Los defensores dicen que las acusaciones no son claras

Las revisiones realizadas por activistas conservadores y luego por un comité de Harvard encontraron múltiples deficiencias en las citas académicas de Gay. En docenas de casos publicados por primera vez por The Washington Free Beacon, un sitio web conservador, el trabajo de Gay incluye largos tramos de prosa que reflejan el lenguaje de otros trabajos publicados. Una revisión ordenada por Harvard reconoció “lenguaje duplicado” y falta de comillas, pero concluyó que los errores “no fueron considerados intencionales o imprudentes” y no constituían mala conducta.

Harvard dijo anteriormente que Gay actualizó su tesis y solicitó correcciones a las revistas.

Entre sus críticos en los círculos conservadores y académicos, los hallazgos son una evidencia clara de que Gay, como el académico más destacado en la cúspide de la educación superior estadounidense, no es apto para servir. Sus defensores dicen que no está tan claro.

Una mujer con toga y gafas de graduación aparece en primer plano medio.
Gay escucha durante los ejercicios de graduación de Harvard en mayo. (Brian Snyder/Reuters)
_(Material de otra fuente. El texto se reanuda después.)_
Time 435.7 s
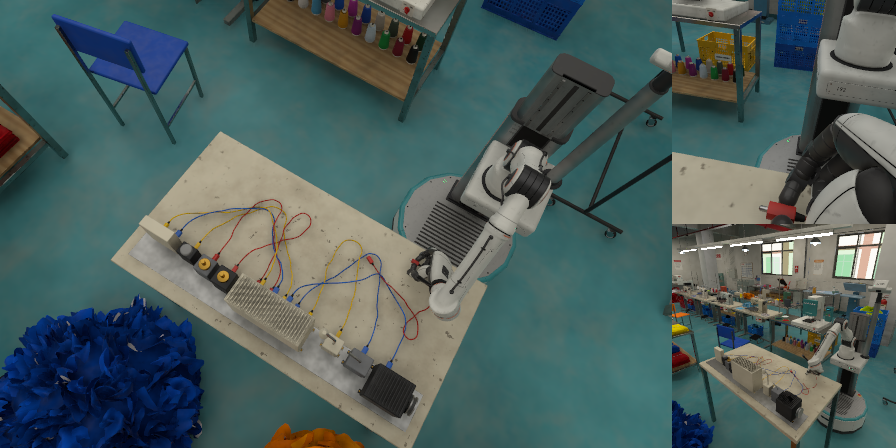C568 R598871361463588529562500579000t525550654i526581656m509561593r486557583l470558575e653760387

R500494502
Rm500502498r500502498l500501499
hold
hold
En campos altamente especializados, los académicos suelen utilizar un lenguaje similar para describir los mismos conceptos, dijo Davarian Baldwin, historiador del Trinity College de Connecticut que escribe sobre raza y educación superior. Gay claramente cometió errores, dijo, pero con la difusión del software diseñado para detectar plagio, no sería difícil encontrar coincidencias similares en trabajos de otros presidentes y profesores.

La herramienta se vuelve peligrosa, añadió, cuando “cae en manos de quienes sostienen que la academia en general es un pozo negro de incompetencia y malos actores”.

¿Un ‘error honesto’?

John Pelissero, ex presidente interino de una universidad que ahora trabaja para el Centro Markkula de Ética Aplicada en California, dijo que los casos de plagio merecen ser evaluados individualmente y que no siempre son tan sencillos.
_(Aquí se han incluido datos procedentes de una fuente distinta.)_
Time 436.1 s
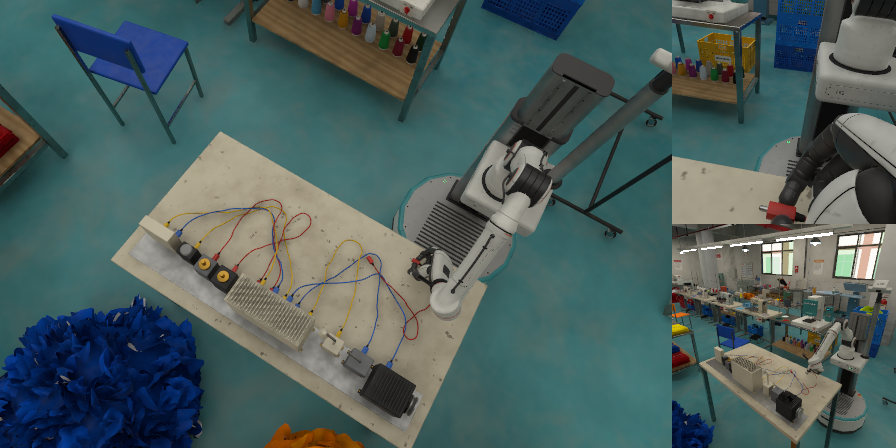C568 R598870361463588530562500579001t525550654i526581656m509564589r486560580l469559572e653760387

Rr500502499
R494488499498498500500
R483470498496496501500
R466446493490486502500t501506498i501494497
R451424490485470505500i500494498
“Lo que buscas es si en tu trabajo hubo intencionalidad para engañar o tomar prestadas de manera inapropiada las ideas de otras personas”, dijo Pelissero. “¿O hubo un error honesto?”

Sin comentar sobre los méritos de las acusaciones contra Gay, la presidenta Irene Mulvey de la Asociación Estadounidense de Profesores Universitarios dijo que teme que las investigaciones de plagio puedan ser “un arma” para perseguir una agenda política.

“En este momento hay un ataque político de derecha a la educación superior, que se siente como una amenaza existencial a la libertad académica que ha hecho de la educación superior estadounidense la envidia del mundo”, dijo Mulvey.